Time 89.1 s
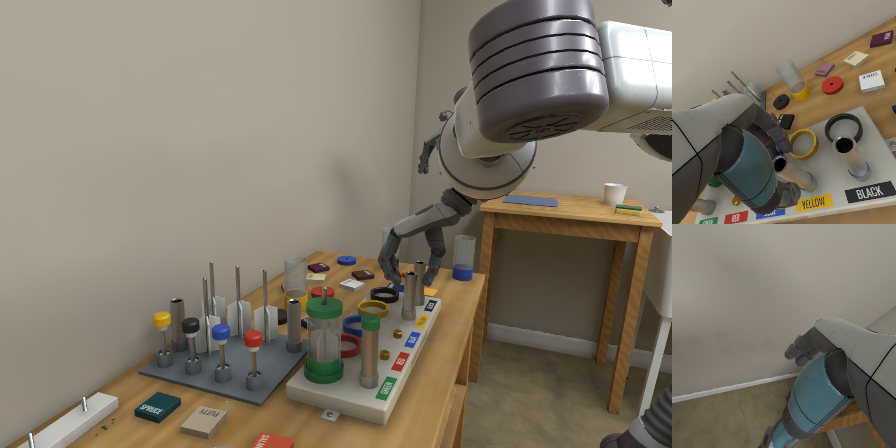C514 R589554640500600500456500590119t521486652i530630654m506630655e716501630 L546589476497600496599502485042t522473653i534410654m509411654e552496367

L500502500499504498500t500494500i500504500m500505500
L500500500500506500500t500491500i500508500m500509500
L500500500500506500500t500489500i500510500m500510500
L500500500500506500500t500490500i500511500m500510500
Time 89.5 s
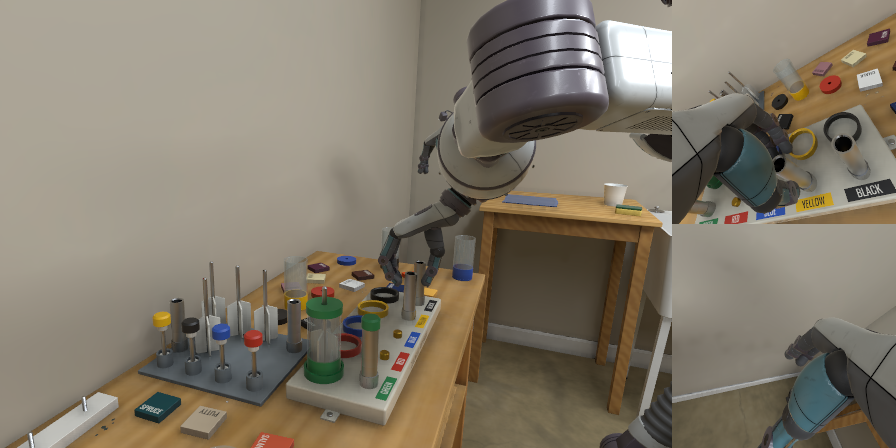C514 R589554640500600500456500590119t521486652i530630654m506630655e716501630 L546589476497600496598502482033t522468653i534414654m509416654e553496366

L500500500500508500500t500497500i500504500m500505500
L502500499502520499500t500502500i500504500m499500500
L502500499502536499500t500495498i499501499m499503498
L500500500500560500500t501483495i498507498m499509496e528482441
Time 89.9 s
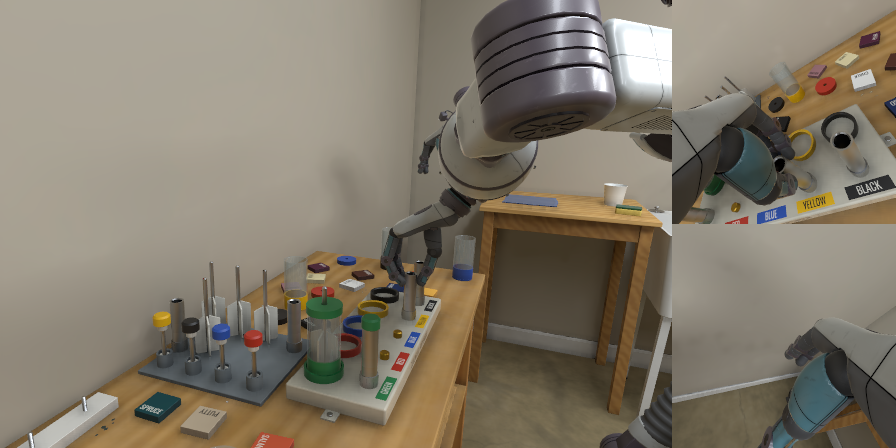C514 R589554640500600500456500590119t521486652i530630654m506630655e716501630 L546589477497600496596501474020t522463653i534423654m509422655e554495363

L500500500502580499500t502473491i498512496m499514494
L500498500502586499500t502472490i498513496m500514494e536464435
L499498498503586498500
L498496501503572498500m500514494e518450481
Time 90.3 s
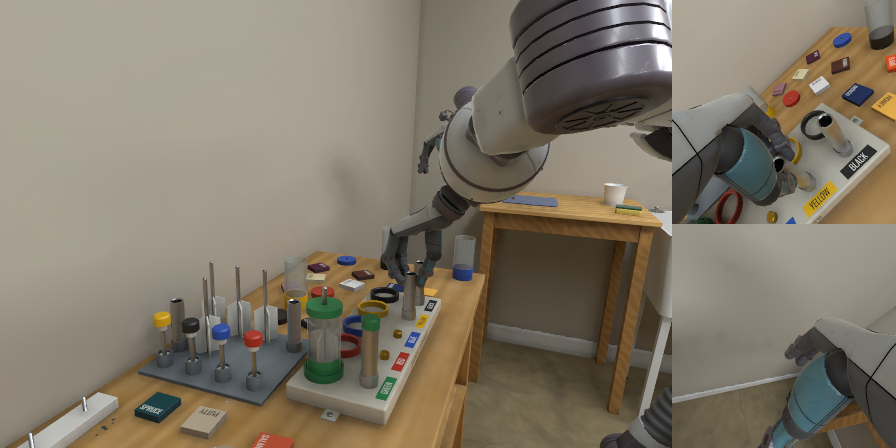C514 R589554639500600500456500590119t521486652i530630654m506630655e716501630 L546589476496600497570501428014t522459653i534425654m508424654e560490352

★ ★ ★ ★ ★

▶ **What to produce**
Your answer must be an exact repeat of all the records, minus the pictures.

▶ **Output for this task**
Time 89.1 s
C514 R589554640500600500456500590119t521486652i530630654m506630655e716501630 L546589476497600496599502485042t522473653i534410654m509411654e552496367

L500502500499504498500t500494500i500504500m500505500
L500500500500506500500t500491500i500508500m500509500
L500500500500506500500t500489500i500510500m500510500
L500500500500506500500t500490500i500511500m500510500
Time 89.5 s
C514 R589554640500600500456500590119t521486652i530630654m506630655e716501630 L546589476497600496598502482033t522468653i534414654m509416654e553496366

L500500500500508500500t500497500i500504500m500505500
L502500499502520499500t500502500i500504500m499500500
L502500499502536499500t500495498i499501499m499503498
L500500500500560500500t501483495i498507498m499509496e528482441
Time 89.9 s
C514 R589554640500600500456500590119t521486652i530630654m506630655e716501630 L546589477497600496596501474020t522463653i534423654m509422655e554495363

L500500500502580499500t502473491i498512496m499514494
L500498500502586499500t502472490i498513496m500514494e536464435
L499498498503586498500
L498496501503572498500m500514494e518450481
Time 90.3 s
C514 R589554639500600500456500590119t521486652i530630654m506630655e716501630 L546589476496600497570501428014t522459653i534425654m508424654e560490352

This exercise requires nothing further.